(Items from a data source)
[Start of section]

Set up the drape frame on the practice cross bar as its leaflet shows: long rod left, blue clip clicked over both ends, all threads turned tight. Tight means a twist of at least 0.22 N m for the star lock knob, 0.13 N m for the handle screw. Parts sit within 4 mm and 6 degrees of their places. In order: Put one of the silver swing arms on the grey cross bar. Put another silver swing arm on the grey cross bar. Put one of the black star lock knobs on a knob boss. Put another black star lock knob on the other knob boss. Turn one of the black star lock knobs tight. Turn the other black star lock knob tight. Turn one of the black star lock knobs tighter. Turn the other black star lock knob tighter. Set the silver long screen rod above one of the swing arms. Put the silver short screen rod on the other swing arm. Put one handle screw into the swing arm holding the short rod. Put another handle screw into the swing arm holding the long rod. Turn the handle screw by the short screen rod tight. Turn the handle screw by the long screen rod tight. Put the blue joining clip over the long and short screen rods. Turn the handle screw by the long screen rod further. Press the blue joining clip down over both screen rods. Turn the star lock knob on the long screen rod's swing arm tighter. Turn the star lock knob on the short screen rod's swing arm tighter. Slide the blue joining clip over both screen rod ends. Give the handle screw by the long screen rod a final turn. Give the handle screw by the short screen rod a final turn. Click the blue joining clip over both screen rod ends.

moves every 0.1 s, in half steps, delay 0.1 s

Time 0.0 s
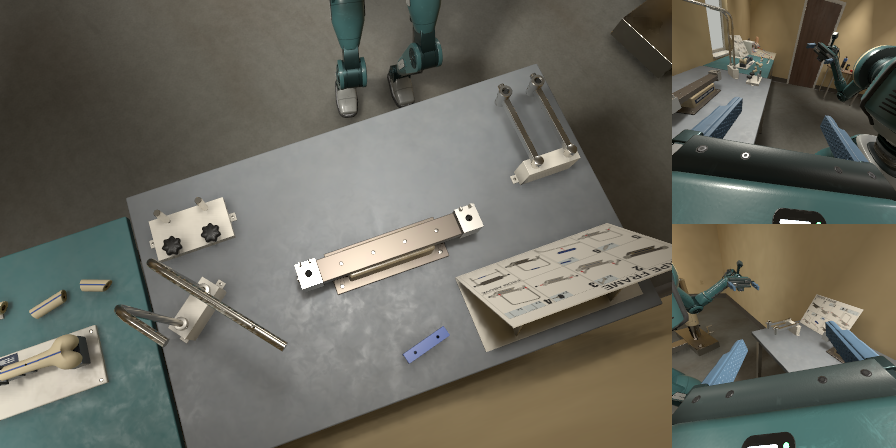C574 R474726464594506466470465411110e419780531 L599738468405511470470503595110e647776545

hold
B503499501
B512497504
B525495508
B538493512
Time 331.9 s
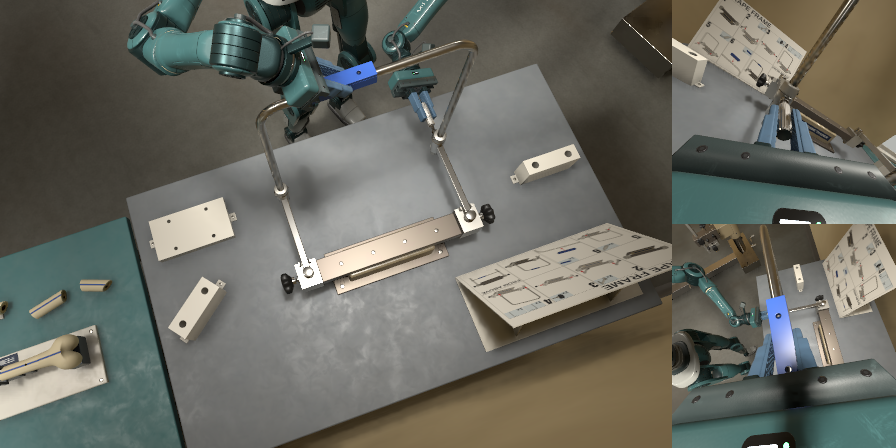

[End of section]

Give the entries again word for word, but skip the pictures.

Set up the drape frame on the practice cross bar as its leaflet shows: long rod left, blue clip clicked over both ends, all threads turned tight. Tight means a twist of at least 0.22 N m for the star lock knob, 0.13 N m for the handle screw. Parts sit within 4 mm and 6 degrees of their places. In order: Put one of the silver swing arms on the grey cross bar. Put another silver swing arm on the grey cross bar. Put one of the black star lock knobs on a knob boss. Put another black star lock knob on the other knob boss. Turn one of the black star lock knobs tight. Turn the other black star lock knob tight. Turn one of the black star lock knobs tighter. Turn the other black star lock knob tighter. Set the silver long screen rod above one of the swing arms. Put the silver short screen rod on the other swing arm. Put one handle screw into the swing arm holding the short rod. Put another handle screw into the swing arm holding the long rod. Turn the handle screw by the short screen rod tight. Turn the handle screw by the long screen rod tight. Put the blue joining clip over the long and short screen rods. Turn the handle screw by the long screen rod further. Press the blue joining clip down over both screen rods. Turn the star lock knob on the long screen rod's swing arm tighter. Turn the star lock knob on the short screen rod's swing arm tighter. Slide the blue joining clip over both screen rod ends. Give the handle screw by the long screen rod a final turn. Give the handle screw by the short screen rod a final turn. Click the blue joining clip over both screen rod ends.

moves every 0.1 s, in half steps, delay 0.1 s

Time 0.0 s
C574 R474726464594506466470465411110e419780531 L599738468405511470470503595110e647776545

hold
B503499501
B512497504
B525495508
B538493512
Time 331.9 s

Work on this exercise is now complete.